L’avenir des variétés résistantes ?

Le parcours est encore long avant une possible intégration des variétés résistantes dans le cahier des charges de nos AOC. L’OCM vitivinicole actuelle n’autorise à ce jour que les cépages Vitis vinifera pour les AOP et il faudra attendre la nouvelle OCM programmée pour 2023, qui devrait permettre l’usage dans le cadre des AOP (cahiers des charges).
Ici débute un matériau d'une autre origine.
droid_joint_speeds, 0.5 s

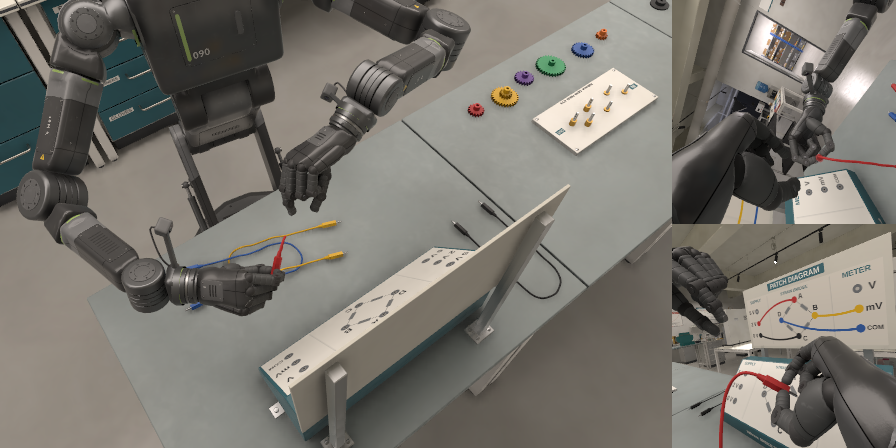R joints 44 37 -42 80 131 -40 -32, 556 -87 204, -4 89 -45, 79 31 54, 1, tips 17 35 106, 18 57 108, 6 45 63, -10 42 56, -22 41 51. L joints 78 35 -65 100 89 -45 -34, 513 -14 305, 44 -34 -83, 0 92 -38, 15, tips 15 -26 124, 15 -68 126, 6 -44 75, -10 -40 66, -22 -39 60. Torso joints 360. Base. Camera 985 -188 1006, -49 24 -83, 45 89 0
Il s’agira ensuite de réfléchir à leur intégration ou non dans la diversité variétale des vins de Bordeaux.
Leur utilisation sera alors possible dans le même cadre que celui actuellement emprunté par les variétés d’intérêt à des fins d’adaptation (VIFA) : 5 % des surfaces en production et jusqu’à 10 % de l’assemblage.
Les variétés résistantes classées définitivement peuvent être utilisées actuellement en IGP selon le cahier des charges (en IGP Atlantique depuis le 4 juillet 2019 : Bronner, Cabernet Cortis, Cabernet Blanc, Floreal, Johanniter, Monarch, Muscaris, Pinotin, Prior, Saphira, Solaris, Soreli, Souvignier Gris, Vidoc et Voltis).

Laurent Delière
(INRAE, Bordeaux Sciences Agro, SAVE, UE Vigne Bordeaux, ISVV ; F-3882, Villenave d’Ornon, France)
Laurent Charlier
(CIVB service technique, 1 cours du XXX juillet, 33075 Bordeaux Cedex)

Qu’en pensez-vous ?

À l’occasion du PNDV Tour organisé le 26 octobre dernier, un atelier consacré aux variétés résistantes a permis de recueillir vos avis et attentes sur le sujet. Extraits.
« Les variétés résistantes nous intéressent beaucoup mais qu’en sera-t-il de la qualité et la typicité des vins obtenus ? Comment ces variétés vont-elles prendre place dans nos AOC ? »
« Il faut aller plus vite pour la création des variétés et la production de plants ensuite ! »
« Ces variétés permettront une réduction drastique des intrants sans aller pour autant vers le zéro intrants. il faudra éviter les contournements et gérer les autres bio-agresseurs.»